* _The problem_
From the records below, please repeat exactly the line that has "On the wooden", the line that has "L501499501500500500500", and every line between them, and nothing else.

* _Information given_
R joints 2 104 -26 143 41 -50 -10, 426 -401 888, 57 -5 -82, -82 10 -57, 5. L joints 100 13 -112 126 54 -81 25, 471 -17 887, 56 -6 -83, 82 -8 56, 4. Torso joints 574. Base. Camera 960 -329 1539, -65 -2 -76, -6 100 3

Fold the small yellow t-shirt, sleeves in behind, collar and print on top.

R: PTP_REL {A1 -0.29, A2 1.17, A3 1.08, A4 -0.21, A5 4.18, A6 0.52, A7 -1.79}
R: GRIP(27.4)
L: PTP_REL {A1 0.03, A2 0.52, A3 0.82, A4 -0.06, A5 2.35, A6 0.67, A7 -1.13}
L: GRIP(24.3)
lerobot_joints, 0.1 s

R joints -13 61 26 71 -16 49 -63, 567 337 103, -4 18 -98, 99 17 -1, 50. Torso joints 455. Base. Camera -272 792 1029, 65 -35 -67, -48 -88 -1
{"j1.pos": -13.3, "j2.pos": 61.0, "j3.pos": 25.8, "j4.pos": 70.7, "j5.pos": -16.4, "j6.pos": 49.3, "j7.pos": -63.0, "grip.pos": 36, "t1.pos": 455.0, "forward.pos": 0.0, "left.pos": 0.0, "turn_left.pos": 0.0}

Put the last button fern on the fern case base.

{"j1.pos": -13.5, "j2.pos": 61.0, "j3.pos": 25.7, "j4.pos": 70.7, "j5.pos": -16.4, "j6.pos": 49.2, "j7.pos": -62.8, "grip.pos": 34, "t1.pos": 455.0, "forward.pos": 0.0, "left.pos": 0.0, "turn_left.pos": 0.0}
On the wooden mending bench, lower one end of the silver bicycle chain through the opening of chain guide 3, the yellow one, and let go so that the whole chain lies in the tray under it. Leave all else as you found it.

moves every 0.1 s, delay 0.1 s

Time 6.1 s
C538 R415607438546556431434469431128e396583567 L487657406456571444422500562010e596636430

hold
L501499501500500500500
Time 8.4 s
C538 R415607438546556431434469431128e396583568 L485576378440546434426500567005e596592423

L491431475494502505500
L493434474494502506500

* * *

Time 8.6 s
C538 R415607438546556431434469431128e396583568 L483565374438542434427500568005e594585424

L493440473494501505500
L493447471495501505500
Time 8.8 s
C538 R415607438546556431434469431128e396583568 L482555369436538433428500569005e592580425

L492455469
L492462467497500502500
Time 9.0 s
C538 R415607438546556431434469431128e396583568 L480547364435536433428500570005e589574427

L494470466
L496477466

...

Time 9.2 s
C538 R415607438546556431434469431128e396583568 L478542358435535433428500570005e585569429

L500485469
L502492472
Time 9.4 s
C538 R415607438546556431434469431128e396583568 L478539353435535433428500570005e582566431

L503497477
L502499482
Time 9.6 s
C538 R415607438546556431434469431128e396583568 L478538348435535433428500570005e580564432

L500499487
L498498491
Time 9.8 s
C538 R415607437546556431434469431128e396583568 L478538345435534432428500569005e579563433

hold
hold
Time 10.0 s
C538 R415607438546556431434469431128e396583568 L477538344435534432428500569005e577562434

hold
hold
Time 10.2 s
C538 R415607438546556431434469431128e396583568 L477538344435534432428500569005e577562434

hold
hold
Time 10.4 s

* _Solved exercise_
On the wooden mending bench, lower one end of the silver bicycle chain through the opening of chain guide 3, the yellow one, and let go so that the whole chain lies in the tray under it. Leave all else as you found it.

moves every 0.1 s, delay 0.1 s

Time 6.1 s
C538 R415607438546556431434469431128e396583567 L487657406456571444422500562010e596636430

hold
L501499501500500500500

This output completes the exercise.